Andreas Hochhaus, MD
Treatment with asciminib led to an almost doubling of the major molecular response (MMR) rate compared with bosutinib (Bosulif) at 24 weeks in patients with chronic-phase (CP) chronic myeloid leukemia (CML).1
Results from the phase 3 ASCEMBL study (NCT03106779) that were presented during the 2020 ASH Annual Meeting showed that the MMR rates were 25.5% with asciminib and 13.2% with bosutinib, for a difference of 12.2 percentage points (95% CI, 2.19-22.3; 2-sided P = .029).
“Asciminib demonstrated statistically significant superior efficacy compared with bosutinib and a favorable safety profile,” lead study author Andreas Hochhaus, MD, professor of internal medicine, hematology and oncology, and interim Head of the Department of Hematology and Medical Oncology at the University Medical Center Jena in Germany, said in a virtual press briefing during the meeting. “The ASCEMBL data support the use of asciminib as a new treatment option in CML, particularly in patients with resistance or intolerance to at least 2 TKIs.”
Current therapies for patients who have resistance or intolerance to 2 or more TKIs are limited due to modest efficacy and/or safety concerns. Although ponatinib is an effective therapy in pretreated patients, it is also linked with increased cardiovascular risk. Bosutinib is a second-generation TKI with efficacy in patients with CML who have received at least 2 TKIs.

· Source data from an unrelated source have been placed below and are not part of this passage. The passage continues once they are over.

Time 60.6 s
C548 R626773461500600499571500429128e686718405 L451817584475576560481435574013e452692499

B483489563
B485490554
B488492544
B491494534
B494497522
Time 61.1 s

Asciminib is a first-in-class inhibitor specifically targeting the ABL myristoyl pocket (STAMP). In August 2020, Novartis, the manufacturer of asciminib, announced that the FDA had granted the agent a fast track designation.2
In the phase 3 study, investigators sought to determine the efficacy and safety of asciminib versus bosutinib in 233 patients with CP-CML who have received at least 2 prior TKIs. Patients were randomized 2:1 to receive asciminib at 40 mg twice daily (n = 157) or bosutinib at 500 mg once daily (n = 76) for at least 96 weeks. Patients were stratified by major cytogenetic response (MCyR) status at baseline.

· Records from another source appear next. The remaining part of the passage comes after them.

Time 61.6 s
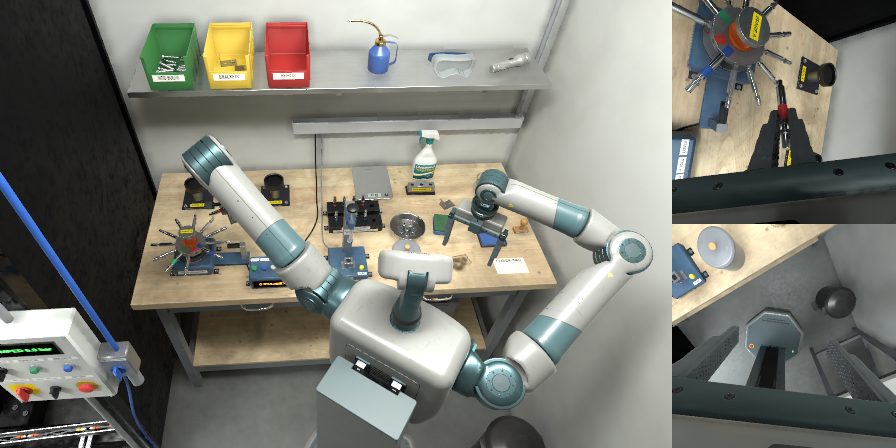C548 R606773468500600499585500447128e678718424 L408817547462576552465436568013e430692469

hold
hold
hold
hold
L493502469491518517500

Based on an amendment to the study protocol, switching to asciminib was permitted only for patients who met treatment failure criteria on bosutinib.

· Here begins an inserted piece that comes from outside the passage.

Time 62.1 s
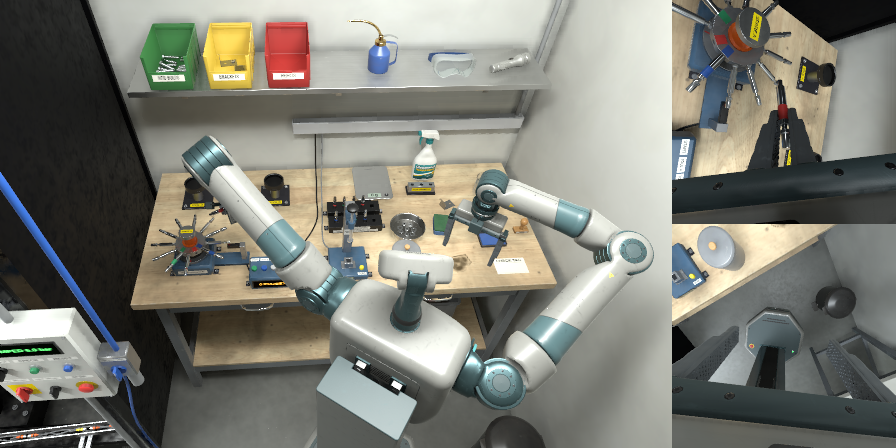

To be eligible for enrollment, previously treated patients with CML-CP must have received 2 or more TKIs, could not harbor T3151 or V299L mutations, had failed or were intolerant to their most recent TKI, and those with intolerance must have had BCR-ABL1IS greater than 0.1% at screening.
The primary end point of the trial was MMR rate at 24 weeks while on study treatment without meeting any treatment failure criteria before 24 weeks. Secondary end points included MMR rate at 96 weeks while on study treatment without meeting any treatment failure criteria before 96 weeks, safety and tolerability, and complete cytogenetic response (CCyR) and MMR rates at and by scheduled data collection time points, time to and duration of MMR, time to and duration of CCyR, time to treatment failure, progression-free survival, overall survival, and pharmacologic parameters.
The data cutoff data was May 25, 2020, at which point all patients completed their week 24 visit or had previously discontinued treatment.
The median age was 52.0 years (range, 19-83) and 51.5% of patients were female. MCyRs had occurred in 29.3% of patients. Patients discontinued their last TKI due to lack of efficacy (63.9%), lack of tolerability (34.8%), or other (1.3%). Patients had received either 2 (48.1%) or 3 or more (51.9%) lines of therapy. The BCR-ABLIS at baselines were not applicable. However, 14.2% of patients had a BCR-ABL1 mutations; 1.7% of patients had multiple BCR-ABL1 mutations.
At the time of data cutoff, treatment was ongoing in 61.8% of patients on the asciminib arm vs 30.3% of those on bosutinib. In the asciminib arm and bosutinib arms, patients discontinued treatment due to lack of efficacy (21.0% vs 31.6%, respectively), adverse event (AE; 5.1% vs 21.1%), physician decision (6.4% vs 7.9%), patient decision (2.5% vs 3.9%), death (0.6% vs 0%), lost to follow-up (0.6% vs 1.3%), progressive disease (0.6% vs 3.9%), or protocol deviation (0.6% vs 0%). Twenty-two patients (28.9%) had switched over from bosutinib to receive asciminib.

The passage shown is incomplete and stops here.